Жизнь Мары. Слишком высокая цена.
К черту. Я крепче обхватываю ствол и прижимаю пистолет к черепу. Металл нагрелся об мою кожу и, как ни стыдно это признавать, его близость вызывает у меня приятные ощущения.
— Тогда сделай это, раз ты такой эгоист, — говорит папа.
— Не смей, — шипит Мара, но я едва ее слышу.
— Если я и такой, то только благодаря тебе.
— Говоришь, как истинный избалованный малец. — Его голос сочится отвращением. — Нет, Ной, несчастливое детство больше не оправдывает твои глупости. Не хочешь, чтобы к тебе относились, как к ребенку? Потому что тебе семнадцать? Тогда начни брать ответственность за собственные решения. Будь хозяином своего выбора. Тебе уже давно пора распрощаться с гребаным детством. Повзрослей, сын!
— Я не твой сын, — говорю я, тут же морщась. Что за детский лепет! Вот идиот.
— Жаль, что это неправда, — отвечает он.
Что-то, о существовании чего я даже не подозревал, ломается внутри меня.
— Не будь ты моим сыном, твоя мать была бы жива. Она верила в тебя. Слава богу, она не видит этого позора.
Мой разум отказывается воспринимать его слова и вместо этого сосредотачивается на Маре. Она молчит уже долгое время — это пугает. Раз она не собирается защищать себя, это сделаю я:
— Если кто и ответственен за поступки Мары, то это ты.
— Ты сам знаешь, что это не так. Вспомним первого хозяина твоей псины? Я не имел к этому никакого отношения. Как и к смерти учительницы, заплатившей жизнью за то, что у Мары был плохой день.
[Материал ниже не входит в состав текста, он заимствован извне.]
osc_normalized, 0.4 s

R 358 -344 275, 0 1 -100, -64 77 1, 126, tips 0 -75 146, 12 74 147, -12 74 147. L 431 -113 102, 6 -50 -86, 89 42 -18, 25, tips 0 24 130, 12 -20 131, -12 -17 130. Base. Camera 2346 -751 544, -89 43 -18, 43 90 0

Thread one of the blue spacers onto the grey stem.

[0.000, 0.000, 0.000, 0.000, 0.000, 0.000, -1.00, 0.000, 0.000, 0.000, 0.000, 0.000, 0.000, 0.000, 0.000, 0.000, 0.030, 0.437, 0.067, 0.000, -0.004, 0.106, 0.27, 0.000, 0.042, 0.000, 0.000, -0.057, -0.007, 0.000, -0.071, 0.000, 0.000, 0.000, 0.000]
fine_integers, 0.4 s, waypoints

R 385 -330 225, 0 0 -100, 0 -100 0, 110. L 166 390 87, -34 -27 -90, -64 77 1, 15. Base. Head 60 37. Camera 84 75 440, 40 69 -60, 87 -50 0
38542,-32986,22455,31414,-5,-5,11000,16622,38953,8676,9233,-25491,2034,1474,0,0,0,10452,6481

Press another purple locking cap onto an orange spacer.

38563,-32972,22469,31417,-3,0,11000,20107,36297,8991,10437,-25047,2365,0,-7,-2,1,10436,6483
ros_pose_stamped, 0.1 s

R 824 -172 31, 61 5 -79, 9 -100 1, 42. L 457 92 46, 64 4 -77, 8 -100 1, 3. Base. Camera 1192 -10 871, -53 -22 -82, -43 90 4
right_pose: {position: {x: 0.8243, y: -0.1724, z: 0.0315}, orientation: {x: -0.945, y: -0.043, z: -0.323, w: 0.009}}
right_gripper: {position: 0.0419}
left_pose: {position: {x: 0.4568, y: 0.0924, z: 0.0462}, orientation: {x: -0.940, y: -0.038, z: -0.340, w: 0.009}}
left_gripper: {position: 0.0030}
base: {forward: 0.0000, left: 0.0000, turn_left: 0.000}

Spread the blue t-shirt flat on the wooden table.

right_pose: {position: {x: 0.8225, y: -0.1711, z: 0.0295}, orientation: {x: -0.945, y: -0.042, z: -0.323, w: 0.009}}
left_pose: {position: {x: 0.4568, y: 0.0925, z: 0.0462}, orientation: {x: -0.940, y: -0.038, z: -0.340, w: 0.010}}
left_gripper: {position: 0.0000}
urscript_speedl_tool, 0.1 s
Господи, да что же она молчит?!
— Она не ведала, что творит.
— Ох, она бы все равно убила того мужчину. Сам спроси, она подтвердит.
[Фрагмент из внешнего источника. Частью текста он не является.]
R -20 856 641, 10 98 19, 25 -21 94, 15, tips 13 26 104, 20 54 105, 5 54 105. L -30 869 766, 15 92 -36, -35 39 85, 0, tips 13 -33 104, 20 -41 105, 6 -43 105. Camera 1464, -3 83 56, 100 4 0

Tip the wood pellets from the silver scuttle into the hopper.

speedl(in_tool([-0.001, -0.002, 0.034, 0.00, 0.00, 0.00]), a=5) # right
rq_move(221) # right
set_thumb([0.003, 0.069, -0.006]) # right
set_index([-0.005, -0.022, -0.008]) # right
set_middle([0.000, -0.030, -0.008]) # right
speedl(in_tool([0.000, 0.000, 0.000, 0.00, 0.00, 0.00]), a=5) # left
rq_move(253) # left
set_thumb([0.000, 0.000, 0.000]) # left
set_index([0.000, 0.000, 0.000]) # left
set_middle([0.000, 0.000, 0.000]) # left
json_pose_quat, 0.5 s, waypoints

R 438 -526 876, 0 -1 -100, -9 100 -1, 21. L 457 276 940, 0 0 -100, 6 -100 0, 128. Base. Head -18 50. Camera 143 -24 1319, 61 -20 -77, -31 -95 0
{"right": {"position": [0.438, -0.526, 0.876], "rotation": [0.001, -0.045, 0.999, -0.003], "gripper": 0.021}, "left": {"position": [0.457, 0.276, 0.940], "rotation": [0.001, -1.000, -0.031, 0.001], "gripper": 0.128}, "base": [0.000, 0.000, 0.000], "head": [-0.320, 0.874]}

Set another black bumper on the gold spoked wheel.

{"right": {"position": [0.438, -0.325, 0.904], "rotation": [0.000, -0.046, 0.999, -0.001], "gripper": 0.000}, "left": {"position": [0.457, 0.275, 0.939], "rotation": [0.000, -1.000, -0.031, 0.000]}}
— Я бы тоже его убил, — вполне серьезно говорю я.
Папа снова улыбается, в уголках его глаз складываются морщинки.
— Ной, ты никого не можешь убить. Даже себя.
— А как же ее семья? — спрашиваю я, ненавидя нотки отчаяния в своем голосе. — Они этого не заслуживают.
— Это правда. Они хорошие люди, обремененные тяжелой проблемой.
Мара резко втягивает воздух.
— Детей не выбирают. Уж мне ли не знать. Но ты можешь помочь ее родным. И многим другим, если на то пошло.
— Я люблю ее. — Отец думает, что я обращаюсь к нему, но я смотрю на Мару. В ее глазах читаю поражение.
— Как лошадь, на которой можешь кататься только ты. Помнишь ту арабскую кобылу, которую я купил много лет назад? Я думал, что она родит хороших гунтеров, но даже жеребцы боялись к ней подходить. Помнишь, что было дальше?
К сожалению, да.
— Как-то ночью Рут не могла тебя найти. Было уже далеко не детское время, на которое ты и так плевал с высокой башни. Мы искали тебя везде, но впустую, пока не дошли до конюшни. Дверь в стойло была открыта. Тебе было всего девять, но ты умудрился сесть кобыле на спину без седла. Мы обнаружили тебя, лежащим сбоку от нее у задних ворот. Она скинула тебя, пытаясь перепрыгнуть через них, и ты заработал трещину головы. Благодаря своему дару, тебе удалось выжить без всяких последствий. Кобыла сломала три ноги, и ее пришлось усыпить. Помнишь?